STRASBOURG, Jan 6 (AFP) – Stephane Breitwieser, a 33 year-old French hotel-worker who stunned the art-world when he admitted stealing more than 200 treasures from European museums, went on trial in Strasbourg Thursday for offences committed in France.

Breitwieser, who describes himself as a passionate art collector, was extradited in July from Switzerland where he had served two years of a four year term for similar offences. He faces a maximum three year jail term if convicted at the end of the two-day hearing.

Also facing charges in France are his mother Mireille Stengel, 53, and former girlfriend Anne-Catherine Kleinklaus, 33.

At his Swiss trial in February 2003 Breitweiser said he had taken 239 works, including masterpieces by Pieter Brueghel, Watteau and Durer and other items worth tens of millions of euros, that vanished from museums and galleries in seven countries between 1995 and 2001.

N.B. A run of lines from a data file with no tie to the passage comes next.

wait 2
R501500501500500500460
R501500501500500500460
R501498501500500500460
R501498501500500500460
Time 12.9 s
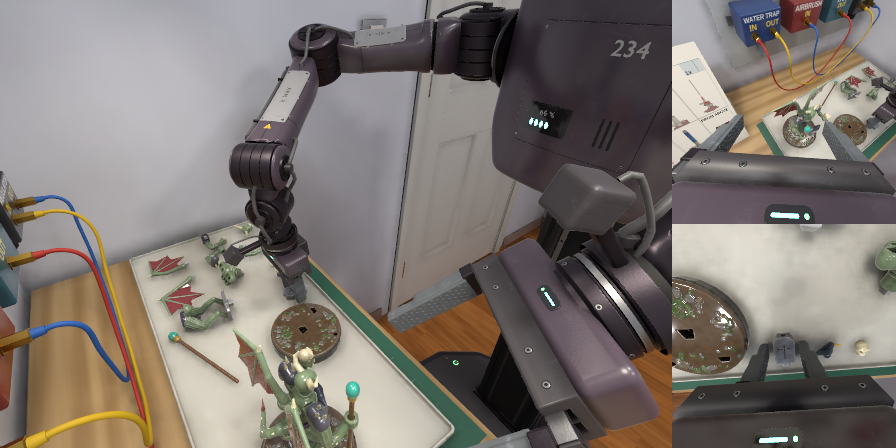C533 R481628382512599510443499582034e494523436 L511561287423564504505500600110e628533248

He stored the articles at his home in the village of Gerstheim near the German border. But at his arrest in 2001 his mother destroyed much of the collection with an axe and dumped other pieces in the Rhine-Rhone canal.

Items subsequently recovered from the canal included baroque chalices, ivory carvings and a silver galleon. However several highly valuable paintings such as “The Princess of Cleves” by Lucas Crannach and “Cheating Benefits its master” by Peter Brueghel were lost for good.

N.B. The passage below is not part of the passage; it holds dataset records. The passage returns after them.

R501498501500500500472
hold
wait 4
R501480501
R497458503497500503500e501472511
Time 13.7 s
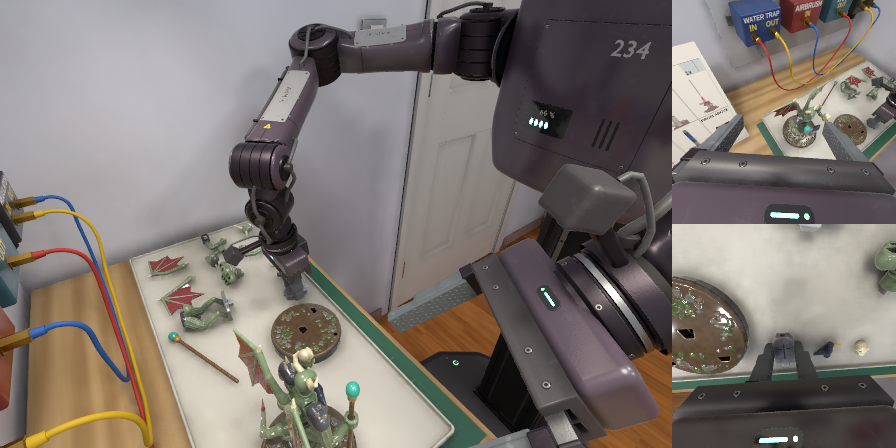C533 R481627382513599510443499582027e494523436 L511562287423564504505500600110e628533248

Stengel is being tried for receiving and destroying some 200 stolen items, Kleinklaus for receiving.

Breitwieser is suspected of taking some 70 works from French museums, but he is charged with just 20 thefts between 1999 and 2001 – the rest falling outside France’s statute of limitations. Two thefts in Denmark and Austria also appear on the charge-sheet.

The Swiss court heard that he toured the continent posing as a collector and was surprised by the ease with which he could smuggle out works of art from poorly-guarded provincial museums, normally concealing them under his coat or in a back-pack.

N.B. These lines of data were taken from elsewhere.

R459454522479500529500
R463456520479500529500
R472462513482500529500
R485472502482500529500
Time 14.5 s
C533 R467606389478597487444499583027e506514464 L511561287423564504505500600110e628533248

After Breitwieser’s arrest his mother said she destroyed the treasures “to punish my son for all the harm he has done me.” She described him as infantile and narcissistic, and accused him of acts of violence against her.

Breitwieser’s lawyer Thierry Moser said that he “feels very guilty. He says to himself – ‘It was me who got my mother into this mess.’ It is very hard for him.”